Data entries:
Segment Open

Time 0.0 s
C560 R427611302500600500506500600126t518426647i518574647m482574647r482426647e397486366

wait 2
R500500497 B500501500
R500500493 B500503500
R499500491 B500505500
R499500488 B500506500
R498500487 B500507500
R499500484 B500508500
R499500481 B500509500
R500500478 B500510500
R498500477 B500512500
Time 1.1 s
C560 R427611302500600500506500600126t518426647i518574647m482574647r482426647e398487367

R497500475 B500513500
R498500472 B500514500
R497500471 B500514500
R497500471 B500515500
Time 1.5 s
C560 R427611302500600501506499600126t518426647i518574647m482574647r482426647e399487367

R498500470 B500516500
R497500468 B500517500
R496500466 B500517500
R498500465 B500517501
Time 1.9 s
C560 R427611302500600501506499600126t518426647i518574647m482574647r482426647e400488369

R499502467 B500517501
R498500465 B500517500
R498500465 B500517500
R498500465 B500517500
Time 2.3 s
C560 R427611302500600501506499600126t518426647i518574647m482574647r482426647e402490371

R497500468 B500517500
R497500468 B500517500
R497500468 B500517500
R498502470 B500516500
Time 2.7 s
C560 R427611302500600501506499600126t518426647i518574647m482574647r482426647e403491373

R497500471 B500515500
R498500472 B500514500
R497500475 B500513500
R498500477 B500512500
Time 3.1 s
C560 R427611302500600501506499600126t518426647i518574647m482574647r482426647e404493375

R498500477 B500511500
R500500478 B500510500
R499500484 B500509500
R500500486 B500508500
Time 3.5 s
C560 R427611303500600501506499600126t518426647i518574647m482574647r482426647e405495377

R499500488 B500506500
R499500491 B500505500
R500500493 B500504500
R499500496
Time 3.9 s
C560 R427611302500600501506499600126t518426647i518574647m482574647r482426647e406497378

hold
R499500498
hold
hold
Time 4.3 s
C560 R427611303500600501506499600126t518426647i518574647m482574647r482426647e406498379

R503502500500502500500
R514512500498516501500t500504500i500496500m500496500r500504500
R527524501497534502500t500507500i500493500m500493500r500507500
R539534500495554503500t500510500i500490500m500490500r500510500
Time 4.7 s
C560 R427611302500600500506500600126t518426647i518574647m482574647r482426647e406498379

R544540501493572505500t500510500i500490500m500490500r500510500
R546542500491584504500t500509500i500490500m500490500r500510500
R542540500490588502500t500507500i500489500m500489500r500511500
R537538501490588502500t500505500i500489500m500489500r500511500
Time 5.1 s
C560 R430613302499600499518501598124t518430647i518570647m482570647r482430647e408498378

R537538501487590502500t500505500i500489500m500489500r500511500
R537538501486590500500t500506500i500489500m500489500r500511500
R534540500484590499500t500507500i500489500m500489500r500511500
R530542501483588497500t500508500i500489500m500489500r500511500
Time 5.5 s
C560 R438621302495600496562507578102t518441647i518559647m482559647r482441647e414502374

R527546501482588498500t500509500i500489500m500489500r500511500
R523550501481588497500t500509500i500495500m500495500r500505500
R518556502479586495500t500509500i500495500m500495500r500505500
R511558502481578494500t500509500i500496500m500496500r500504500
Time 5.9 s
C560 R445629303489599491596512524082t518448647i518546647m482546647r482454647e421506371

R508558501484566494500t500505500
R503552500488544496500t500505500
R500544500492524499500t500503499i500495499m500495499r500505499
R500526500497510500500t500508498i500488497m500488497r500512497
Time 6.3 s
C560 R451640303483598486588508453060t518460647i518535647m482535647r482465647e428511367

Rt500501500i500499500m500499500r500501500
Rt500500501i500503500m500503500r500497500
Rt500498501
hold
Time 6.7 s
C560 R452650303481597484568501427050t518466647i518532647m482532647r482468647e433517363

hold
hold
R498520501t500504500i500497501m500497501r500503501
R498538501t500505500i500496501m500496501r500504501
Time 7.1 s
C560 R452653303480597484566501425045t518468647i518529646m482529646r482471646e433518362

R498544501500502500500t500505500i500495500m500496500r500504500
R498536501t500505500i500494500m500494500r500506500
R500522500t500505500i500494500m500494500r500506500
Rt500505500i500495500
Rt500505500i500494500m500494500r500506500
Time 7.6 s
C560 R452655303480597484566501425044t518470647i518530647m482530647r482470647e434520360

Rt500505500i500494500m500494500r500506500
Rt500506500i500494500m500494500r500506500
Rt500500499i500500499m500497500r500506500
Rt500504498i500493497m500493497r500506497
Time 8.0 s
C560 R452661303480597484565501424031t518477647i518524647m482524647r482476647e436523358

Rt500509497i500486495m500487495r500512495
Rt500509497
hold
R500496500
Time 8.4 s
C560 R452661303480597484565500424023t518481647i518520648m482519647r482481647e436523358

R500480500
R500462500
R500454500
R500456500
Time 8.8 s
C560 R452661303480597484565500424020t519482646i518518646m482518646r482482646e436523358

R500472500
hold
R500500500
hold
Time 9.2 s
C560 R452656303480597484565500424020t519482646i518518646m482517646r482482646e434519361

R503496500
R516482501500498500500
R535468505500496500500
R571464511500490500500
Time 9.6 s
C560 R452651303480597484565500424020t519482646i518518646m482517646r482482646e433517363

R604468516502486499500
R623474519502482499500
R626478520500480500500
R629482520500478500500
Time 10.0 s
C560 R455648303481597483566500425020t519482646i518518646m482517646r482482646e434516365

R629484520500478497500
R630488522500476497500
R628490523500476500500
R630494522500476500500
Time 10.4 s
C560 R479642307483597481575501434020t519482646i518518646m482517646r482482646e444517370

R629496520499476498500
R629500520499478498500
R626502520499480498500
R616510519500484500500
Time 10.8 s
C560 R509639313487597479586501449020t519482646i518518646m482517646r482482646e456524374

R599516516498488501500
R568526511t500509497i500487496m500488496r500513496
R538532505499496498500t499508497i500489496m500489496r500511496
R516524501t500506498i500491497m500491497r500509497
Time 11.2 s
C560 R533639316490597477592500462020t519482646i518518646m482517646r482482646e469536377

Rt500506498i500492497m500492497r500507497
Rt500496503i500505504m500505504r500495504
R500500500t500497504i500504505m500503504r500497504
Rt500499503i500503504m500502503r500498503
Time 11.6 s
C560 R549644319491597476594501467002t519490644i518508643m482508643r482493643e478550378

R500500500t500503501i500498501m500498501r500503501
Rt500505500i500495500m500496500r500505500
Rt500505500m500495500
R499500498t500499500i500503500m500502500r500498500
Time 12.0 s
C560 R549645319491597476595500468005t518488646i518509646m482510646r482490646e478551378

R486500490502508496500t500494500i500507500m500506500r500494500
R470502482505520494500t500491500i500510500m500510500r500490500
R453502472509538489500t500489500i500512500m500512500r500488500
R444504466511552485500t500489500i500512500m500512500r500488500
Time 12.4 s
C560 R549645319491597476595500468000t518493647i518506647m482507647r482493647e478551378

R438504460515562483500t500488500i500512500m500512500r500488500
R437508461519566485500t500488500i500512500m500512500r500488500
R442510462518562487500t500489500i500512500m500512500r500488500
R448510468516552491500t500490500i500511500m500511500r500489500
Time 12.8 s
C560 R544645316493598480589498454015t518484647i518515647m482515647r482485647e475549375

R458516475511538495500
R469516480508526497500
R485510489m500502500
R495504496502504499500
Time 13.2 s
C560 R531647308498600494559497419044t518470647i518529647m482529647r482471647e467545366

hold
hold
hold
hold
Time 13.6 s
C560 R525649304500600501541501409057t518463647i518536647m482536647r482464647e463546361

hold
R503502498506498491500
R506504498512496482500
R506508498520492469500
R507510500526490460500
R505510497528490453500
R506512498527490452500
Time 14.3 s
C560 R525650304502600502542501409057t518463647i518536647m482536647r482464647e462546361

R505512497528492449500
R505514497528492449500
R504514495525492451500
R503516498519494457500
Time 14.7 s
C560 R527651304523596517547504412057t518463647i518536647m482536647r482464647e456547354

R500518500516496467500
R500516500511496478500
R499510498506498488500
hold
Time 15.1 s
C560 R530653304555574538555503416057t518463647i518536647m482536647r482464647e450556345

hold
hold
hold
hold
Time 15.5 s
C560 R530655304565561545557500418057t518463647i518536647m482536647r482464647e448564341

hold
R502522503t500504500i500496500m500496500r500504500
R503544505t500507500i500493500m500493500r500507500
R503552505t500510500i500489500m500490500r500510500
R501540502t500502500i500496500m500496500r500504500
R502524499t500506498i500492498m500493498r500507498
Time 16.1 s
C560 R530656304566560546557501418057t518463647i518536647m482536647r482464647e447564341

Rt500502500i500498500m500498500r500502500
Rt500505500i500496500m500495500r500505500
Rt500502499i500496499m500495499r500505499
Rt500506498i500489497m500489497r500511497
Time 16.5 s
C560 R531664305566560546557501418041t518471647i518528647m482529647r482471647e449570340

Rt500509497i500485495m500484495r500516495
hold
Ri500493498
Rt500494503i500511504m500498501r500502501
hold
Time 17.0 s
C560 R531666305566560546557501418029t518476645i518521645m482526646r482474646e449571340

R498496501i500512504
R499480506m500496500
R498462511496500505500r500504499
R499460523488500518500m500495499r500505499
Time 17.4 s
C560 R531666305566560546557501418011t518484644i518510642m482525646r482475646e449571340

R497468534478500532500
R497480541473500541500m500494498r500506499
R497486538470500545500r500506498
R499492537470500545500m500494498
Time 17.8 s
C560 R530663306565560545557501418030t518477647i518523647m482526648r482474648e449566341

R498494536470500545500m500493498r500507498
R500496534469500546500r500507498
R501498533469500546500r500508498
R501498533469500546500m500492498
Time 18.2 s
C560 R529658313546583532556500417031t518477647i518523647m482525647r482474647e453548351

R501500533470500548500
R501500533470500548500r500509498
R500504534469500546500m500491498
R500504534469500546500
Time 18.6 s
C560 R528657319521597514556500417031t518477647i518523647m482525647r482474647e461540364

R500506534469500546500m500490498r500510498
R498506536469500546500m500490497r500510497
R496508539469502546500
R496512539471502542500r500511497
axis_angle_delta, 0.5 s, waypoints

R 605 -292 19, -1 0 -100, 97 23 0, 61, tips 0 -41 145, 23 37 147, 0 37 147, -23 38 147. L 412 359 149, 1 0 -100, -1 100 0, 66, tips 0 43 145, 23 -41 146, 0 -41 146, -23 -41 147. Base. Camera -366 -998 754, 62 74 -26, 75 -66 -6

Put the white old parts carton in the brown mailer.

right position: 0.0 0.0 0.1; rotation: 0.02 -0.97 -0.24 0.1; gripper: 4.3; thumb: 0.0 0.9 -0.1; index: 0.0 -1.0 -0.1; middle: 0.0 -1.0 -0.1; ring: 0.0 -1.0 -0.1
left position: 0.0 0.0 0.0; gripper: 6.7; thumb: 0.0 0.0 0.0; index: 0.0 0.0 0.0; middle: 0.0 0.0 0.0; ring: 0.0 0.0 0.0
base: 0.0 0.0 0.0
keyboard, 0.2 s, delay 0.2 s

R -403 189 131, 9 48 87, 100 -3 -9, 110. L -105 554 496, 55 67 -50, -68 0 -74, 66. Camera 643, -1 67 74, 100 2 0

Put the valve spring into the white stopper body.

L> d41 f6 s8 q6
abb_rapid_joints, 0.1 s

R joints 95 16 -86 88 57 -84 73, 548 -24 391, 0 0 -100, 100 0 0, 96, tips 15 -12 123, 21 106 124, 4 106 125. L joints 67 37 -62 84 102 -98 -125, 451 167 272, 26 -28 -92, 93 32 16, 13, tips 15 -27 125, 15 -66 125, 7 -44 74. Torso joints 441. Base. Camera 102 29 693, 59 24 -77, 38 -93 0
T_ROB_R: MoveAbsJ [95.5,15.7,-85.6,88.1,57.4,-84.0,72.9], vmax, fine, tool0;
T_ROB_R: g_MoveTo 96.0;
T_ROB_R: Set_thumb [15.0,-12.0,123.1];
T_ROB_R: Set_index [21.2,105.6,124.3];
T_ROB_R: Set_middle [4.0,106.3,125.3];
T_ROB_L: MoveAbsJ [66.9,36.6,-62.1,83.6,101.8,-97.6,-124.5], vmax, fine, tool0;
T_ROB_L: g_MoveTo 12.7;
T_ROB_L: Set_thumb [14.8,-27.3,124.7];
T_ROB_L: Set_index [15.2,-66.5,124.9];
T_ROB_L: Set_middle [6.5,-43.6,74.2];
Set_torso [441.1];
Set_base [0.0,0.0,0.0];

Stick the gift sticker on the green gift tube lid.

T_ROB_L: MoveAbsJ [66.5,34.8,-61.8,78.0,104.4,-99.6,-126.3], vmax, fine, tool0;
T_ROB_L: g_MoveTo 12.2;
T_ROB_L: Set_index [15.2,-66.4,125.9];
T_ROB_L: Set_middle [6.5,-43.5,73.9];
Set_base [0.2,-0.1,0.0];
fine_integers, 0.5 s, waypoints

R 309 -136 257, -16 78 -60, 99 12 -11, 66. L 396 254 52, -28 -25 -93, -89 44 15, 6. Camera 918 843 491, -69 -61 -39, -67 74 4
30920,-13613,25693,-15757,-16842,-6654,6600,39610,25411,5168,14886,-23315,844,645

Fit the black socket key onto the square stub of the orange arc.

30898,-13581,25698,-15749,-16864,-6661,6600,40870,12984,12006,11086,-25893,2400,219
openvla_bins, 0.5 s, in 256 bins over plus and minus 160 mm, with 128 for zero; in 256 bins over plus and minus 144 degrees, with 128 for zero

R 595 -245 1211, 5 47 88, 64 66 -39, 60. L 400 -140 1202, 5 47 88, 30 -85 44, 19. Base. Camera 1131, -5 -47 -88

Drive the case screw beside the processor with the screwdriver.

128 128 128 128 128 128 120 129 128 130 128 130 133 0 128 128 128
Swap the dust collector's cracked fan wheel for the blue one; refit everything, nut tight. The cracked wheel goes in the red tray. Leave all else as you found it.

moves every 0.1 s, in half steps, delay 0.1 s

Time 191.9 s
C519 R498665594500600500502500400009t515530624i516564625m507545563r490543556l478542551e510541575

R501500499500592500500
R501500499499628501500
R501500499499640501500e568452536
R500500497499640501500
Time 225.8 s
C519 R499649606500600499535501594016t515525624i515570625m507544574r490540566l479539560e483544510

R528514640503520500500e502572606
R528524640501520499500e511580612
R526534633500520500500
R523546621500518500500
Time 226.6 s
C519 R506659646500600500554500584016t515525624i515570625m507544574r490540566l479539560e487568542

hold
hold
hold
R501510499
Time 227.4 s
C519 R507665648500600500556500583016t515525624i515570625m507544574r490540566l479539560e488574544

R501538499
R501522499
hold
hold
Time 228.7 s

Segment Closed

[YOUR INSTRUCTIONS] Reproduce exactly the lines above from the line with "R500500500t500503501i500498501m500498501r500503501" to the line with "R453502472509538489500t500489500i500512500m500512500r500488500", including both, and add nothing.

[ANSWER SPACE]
R500500500t500503501i500498501m500498501r500503501
Rt500505500i500495500m500496500r500505500
Rt500505500m500495500
R499500498t500499500i500503500m500502500r500498500
Time 12.0 s
C560 R549645319491597476595500468005t518488646i518509646m482510646r482490646e478551378

R486500490502508496500t500494500i500507500m500506500r500494500
R470502482505520494500t500491500i500510500m500510500r500490500
R453502472509538489500t500489500i500512500m500512500r500488500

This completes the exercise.